Harbi Müslümanlar
Efendim malumunuz 28 Haziran tarihinden itibaren bir ay boyunca ramazanı idrak etmeye gayret edeceğiz.
Üst düzey dini birikimim olmasa da kendi meşrebimizce kulluk görevimizi yerine getirmeye gayret ediyoruz.
Başlık ve girizgah bölümü sizleri korkutmasın, zira bir vaaz yazısı paylaşmak arzusu içinde değilim.
İşin uzmanları zaten bu ay münasebetiyle bunu zaten gerçekleştireceklerdir.
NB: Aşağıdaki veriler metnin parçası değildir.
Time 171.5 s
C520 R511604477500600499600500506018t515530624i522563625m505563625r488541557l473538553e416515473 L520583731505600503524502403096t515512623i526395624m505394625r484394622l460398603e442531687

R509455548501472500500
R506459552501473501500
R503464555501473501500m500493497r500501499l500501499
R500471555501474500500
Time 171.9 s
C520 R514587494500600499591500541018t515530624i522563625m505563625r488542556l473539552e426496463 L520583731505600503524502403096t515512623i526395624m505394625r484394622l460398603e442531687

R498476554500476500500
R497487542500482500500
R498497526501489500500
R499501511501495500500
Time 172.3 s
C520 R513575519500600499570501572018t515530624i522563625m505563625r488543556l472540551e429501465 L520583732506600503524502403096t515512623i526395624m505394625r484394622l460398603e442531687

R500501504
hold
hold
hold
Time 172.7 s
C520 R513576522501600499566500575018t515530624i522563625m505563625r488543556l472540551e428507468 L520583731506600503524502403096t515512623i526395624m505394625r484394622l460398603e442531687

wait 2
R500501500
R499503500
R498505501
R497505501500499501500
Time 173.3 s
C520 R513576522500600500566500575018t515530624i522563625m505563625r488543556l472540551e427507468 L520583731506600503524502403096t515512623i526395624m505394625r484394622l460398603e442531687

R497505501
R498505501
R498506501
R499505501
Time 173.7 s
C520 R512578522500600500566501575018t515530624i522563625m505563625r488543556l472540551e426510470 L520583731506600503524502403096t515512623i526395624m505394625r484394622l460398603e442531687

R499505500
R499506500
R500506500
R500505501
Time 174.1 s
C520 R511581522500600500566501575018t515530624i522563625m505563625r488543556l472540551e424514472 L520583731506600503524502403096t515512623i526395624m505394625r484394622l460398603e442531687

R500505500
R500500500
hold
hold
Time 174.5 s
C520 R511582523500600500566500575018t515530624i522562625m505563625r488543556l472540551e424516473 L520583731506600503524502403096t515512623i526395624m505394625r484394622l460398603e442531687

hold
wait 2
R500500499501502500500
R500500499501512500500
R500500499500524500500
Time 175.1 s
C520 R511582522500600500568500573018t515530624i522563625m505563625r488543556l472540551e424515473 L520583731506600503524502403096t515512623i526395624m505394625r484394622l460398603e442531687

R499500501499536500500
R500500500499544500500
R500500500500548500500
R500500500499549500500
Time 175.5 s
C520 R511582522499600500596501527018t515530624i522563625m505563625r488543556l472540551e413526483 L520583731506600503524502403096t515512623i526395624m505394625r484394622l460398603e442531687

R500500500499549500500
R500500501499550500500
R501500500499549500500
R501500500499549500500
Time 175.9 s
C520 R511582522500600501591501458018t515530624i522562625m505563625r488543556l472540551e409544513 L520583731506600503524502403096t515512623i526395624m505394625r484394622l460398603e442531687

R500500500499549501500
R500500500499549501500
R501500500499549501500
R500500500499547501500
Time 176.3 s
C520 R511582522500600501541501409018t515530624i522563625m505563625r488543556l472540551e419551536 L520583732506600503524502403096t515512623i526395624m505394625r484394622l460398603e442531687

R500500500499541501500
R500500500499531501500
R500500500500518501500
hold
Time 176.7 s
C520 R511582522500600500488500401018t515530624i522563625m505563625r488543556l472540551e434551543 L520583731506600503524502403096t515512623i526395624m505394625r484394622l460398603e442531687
Benim dile getirmek istediğim mevzuu ise çok başka bir açılımdan ibaret…
Sosyal medya hepimizin ortak olmazsa olmazlarından birisi haline geldi.
Bir hayli farkındayız bunun.
Ele geçirdiğimiz her boş fırsatta sosyal medyadaki gelişmeleri yakından takip ederek, kimi zaman da katkı sağlayarak, sanal alemin bir parçası olmak için çaba sarf ediyoruz.
Hatta ve hatta ‘beğen’ butonu bizler için bir mahşer sınavı gibi.
Ya yazdığımız cümle insanlardan kabul görmezse, ya da paylaştığımız bir doküman diğer arkadaşlarımızdan geçer not almazsa, günümüz nasıl kararıyor değil mi?
İnternet bulunmayan ortamlarda adeta nefessiz yaşama hissi oluşmuyor mu sizde?
Tuvalet yeri arar gibi bir mekandaki önceliğiniz wi-fi(kablosuz internet) değil mi?
Değilse, zaten yazının bundan sonraki kısmı size çok bir şey ifade etmeyebilir…
Sevgili dostlar, paylaşımlar konusunda elimden geldiğince ben de katkı koymaya gayret ediyorum. Ağırlıklı olarak iyi bir izleyiciyim aslında…
Gözlemlerim arasında bana en çok samimiyetsiz gelen gün kusura bakmasınlar, ama cuma günleri ve ramazan ayı oluyor.
Özellikle Facebook, Cuma günleri ayrı bir uhrevi yapıya bürünüyor.
Ramazan ayı, sosyal medya duvarları mahyalarla kaplanıyor.
Maniler, dini sözler havalarda uçuşuyor. Sanırsınız bu paylaşımları yapanların alnı secdeden kalkmıyor.